Accessing a parse tree

Discussion in 'Python' started by Clarendon, Apr 16, 2009.

  1. Clarendon

    Clarendon Guest

    Hello!

    I need a program that accesses a parse tree based on the designated
    words (terminals) within the tree. For instance, in:

    I came a long way in changing my habit.

    (ROOT
    (S
    (NP (PRP I))
    (VP (VBD came)
    (NP (DT a) (JJ long) (NN way))
    (PP (IN in)
    (S
    (VP (VBG changing)
    (NP (PRP$ my) (NN habit))))))


    the designated words are "a long way". I need the program to recognize
    how many parentheses there are after them. Currently two: NN way)).
    Then I need it to see how many parentheses there are before it.
    Currently there are two as well: (NP (DT. Then the program should that
    the designated wordssee are followed by (PP (IN in) and then by (S
    (VP (VBG.

    I looked at the NLTK Tree class but it does not seem to have a method
    that works with designated words. Is there some kind of tree navigator
    that does something like this? If I need to write one myself, I would
    appreciate any tips about where to start.

    Thanks.
    Clarendon, Apr 16, 2009
    #1
    1. Advertising

  2. Clarendon

    John Machin Guest

    On Apr 17, 8:55 am, Clarendon <> wrote:
    > Hello!
    >
    > I need a program that accesses a parse tree based on the designated
    > words (terminals) within the tree. For instance, in:
    >
    > I came a long way in changing my habit.
    >
    > (ROOT
    >   (S
    >     (NP (PRP I))
    >     (VP (VBD came)
    >       (NP (DT a) (JJ long) (NN way))
    >       (PP (IN in)
    >         (S
    >           (VP (VBG changing)
    >             (NP (PRP$ my) (NN habit))))))
    >
    > the designated words are "a long way". I need the program to recognize
    > how many parentheses there are after them. Currently two: NN way)).
    > Then I need it to see how many parentheses there are before it.
    > Currently there are two as well: (NP (DT.

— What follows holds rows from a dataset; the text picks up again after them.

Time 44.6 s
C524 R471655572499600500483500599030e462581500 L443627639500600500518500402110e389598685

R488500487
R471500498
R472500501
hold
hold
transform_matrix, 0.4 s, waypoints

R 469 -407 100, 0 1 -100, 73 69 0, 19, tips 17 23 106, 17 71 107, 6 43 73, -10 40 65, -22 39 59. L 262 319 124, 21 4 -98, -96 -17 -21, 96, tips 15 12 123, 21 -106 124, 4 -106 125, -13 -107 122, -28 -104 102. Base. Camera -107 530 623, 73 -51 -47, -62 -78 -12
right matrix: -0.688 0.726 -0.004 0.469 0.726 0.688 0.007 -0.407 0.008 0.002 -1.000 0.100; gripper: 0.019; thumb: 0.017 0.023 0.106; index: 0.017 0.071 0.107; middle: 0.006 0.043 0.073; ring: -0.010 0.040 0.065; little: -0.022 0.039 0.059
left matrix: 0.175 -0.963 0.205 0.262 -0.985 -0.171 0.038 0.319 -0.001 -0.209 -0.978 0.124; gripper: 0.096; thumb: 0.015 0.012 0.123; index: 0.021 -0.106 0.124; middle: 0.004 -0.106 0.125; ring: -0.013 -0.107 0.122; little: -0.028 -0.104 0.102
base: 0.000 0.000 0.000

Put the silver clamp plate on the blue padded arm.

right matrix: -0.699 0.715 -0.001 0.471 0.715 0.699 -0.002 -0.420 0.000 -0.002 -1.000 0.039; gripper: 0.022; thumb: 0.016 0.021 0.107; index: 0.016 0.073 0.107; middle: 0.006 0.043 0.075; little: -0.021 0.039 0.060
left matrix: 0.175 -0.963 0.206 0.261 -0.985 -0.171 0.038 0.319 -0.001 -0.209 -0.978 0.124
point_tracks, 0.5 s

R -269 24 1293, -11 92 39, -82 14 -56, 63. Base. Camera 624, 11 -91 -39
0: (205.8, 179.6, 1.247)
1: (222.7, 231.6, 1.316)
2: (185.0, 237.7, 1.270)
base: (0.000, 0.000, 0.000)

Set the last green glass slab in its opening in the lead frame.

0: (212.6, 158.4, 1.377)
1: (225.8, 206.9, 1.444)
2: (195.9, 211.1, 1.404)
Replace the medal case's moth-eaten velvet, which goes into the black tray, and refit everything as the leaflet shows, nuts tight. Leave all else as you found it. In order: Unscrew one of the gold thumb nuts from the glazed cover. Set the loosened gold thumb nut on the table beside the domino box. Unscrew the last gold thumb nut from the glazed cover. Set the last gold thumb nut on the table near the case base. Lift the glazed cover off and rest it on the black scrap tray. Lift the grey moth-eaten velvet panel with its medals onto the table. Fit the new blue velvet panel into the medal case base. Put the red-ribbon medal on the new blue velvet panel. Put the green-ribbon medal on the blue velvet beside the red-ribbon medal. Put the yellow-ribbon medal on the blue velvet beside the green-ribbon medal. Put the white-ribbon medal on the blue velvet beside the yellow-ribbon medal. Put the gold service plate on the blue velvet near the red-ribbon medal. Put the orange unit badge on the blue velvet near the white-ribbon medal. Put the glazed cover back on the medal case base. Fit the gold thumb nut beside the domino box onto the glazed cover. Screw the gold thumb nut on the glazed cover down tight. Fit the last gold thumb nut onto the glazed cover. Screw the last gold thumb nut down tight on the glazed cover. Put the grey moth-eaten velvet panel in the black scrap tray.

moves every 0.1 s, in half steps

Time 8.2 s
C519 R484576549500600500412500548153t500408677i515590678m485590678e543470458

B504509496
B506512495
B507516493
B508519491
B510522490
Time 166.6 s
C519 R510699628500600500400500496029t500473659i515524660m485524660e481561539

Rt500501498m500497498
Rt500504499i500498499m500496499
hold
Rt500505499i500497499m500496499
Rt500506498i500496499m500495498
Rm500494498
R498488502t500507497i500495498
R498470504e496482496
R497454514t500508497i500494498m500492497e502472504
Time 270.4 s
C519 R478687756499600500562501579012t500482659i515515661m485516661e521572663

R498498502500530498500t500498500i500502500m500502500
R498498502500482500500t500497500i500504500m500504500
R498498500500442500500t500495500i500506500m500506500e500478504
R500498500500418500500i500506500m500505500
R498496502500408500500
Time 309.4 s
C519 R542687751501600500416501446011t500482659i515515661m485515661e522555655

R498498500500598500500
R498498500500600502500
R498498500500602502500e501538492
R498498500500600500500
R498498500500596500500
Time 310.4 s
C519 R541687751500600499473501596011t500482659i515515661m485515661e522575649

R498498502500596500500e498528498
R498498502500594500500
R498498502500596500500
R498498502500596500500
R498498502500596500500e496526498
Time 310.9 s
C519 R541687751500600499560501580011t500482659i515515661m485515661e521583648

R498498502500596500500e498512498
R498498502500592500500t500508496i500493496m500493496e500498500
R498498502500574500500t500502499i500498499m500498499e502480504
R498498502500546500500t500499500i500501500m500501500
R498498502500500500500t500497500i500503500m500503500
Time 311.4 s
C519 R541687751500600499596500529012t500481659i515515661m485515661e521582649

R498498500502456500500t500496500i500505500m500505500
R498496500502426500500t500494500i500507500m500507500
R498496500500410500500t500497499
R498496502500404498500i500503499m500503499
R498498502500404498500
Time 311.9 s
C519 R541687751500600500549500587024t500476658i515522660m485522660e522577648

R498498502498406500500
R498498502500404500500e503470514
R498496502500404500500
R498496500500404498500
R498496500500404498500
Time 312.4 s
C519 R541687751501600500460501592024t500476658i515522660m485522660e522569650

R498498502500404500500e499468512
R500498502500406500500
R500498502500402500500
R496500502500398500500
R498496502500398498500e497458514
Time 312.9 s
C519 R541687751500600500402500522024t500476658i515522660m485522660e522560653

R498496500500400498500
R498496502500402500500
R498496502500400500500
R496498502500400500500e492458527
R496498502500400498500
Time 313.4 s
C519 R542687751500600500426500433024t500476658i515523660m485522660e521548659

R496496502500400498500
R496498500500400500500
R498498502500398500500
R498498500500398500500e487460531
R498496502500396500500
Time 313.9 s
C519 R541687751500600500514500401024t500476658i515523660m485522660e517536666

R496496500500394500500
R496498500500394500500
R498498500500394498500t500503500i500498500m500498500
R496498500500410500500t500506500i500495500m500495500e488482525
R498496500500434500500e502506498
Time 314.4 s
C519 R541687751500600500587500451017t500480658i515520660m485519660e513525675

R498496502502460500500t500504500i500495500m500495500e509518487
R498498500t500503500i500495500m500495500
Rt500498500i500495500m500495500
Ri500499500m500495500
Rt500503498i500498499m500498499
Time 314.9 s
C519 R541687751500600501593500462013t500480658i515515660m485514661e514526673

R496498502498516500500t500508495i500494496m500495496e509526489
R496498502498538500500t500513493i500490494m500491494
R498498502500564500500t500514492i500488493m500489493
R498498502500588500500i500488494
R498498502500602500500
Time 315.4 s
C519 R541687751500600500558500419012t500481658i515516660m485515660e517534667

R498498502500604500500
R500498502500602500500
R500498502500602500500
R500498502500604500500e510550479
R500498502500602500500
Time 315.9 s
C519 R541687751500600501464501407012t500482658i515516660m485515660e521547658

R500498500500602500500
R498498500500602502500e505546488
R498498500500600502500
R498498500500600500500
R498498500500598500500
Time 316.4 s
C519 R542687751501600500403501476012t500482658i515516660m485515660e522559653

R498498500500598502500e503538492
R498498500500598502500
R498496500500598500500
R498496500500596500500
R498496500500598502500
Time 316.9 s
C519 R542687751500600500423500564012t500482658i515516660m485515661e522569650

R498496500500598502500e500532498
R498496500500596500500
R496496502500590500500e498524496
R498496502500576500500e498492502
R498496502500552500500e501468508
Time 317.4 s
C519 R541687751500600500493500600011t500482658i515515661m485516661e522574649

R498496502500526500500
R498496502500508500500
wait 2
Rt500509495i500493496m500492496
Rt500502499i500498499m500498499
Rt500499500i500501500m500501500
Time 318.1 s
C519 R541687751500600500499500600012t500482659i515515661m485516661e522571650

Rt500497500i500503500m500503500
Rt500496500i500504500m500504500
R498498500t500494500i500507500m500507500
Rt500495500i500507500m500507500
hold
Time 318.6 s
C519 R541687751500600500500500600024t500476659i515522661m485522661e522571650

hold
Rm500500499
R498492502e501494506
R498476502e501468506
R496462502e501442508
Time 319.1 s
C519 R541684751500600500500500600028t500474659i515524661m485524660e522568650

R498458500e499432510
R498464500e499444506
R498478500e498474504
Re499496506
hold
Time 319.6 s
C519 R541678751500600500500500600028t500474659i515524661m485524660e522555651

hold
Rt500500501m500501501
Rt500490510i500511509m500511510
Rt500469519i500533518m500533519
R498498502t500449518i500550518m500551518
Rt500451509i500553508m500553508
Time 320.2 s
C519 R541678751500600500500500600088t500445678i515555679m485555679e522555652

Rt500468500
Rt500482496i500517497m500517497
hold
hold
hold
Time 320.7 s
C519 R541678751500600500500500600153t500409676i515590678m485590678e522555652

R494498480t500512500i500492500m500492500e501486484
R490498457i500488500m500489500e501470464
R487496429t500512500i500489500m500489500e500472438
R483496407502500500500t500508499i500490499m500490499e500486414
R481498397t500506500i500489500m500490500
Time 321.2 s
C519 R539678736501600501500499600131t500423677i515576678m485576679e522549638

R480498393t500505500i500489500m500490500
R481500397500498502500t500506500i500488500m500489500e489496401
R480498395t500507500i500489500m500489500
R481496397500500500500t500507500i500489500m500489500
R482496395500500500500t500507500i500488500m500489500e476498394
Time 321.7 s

    Why is the answer not (S (VP (NP (DT ? You may need to explain what
    you mean by "before" and "after" ... also the parentheses are an
    artifact of this particular method of representing a parse tree. What
    in general terms are you trying to do?

    > Then the program should


    some text is missing here

    > that
    > the designated wordssee are followed by (PP (IN in) and then by  (S


    what is "wordssee"?

    > (VP (VBG.
    >
    > I looked at the NLTK Tree class but it does not seem to have a method
    > that works with designated words. Is there some kind of tree navigator
    > that does something like this? If I need to write one myself, I would
    > appreciate any tips about where to start.


    Having a clear statement of requirements would make a good start.
    John Machin, Apr 17, 2009
    #2
    1. Advertising

  3. Clarendon

    Aaron Brady Guest

    On Apr 16, 10:16 pm, John Machin <> wrote:
    > On Apr 17, 8:55 am, Clarendon <> wrote:
    >
    >
    >
    > > Hello!

    >
    > > I need a program that accesses a parse tree based on the designated
    > > words (terminals) within the tree. For instance, in:

    >
    > > I came a long way in changing my habit.

    >
    > > (ROOT
    > >   (S
    > >     (NP (PRP I))
    > >     (VP (VBD came)
    > >       (NP (DT a) (JJ long) (NN way))
    > >       (PP (IN in)
    > >         (S
    > >           (VP (VBG changing)
    > >             (NP (PRP$ my) (NN habit))))))

    >
    > > the designated words are "a long way". I need the program to recognize
    > > how many parentheses there are after them. Currently two: NN way)).
    > > Then I need it to see how many parentheses there are before it.
    > > Currently there are two as well: (NP (DT.

    >
    > Why is the answer not (S (VP (NP (DT ? You may need to explain what
    > you mean by "before" and "after" ... also the parentheses are an
    > artifact of this particular method of representing a parse tree. What
    > in general terms are you trying to do?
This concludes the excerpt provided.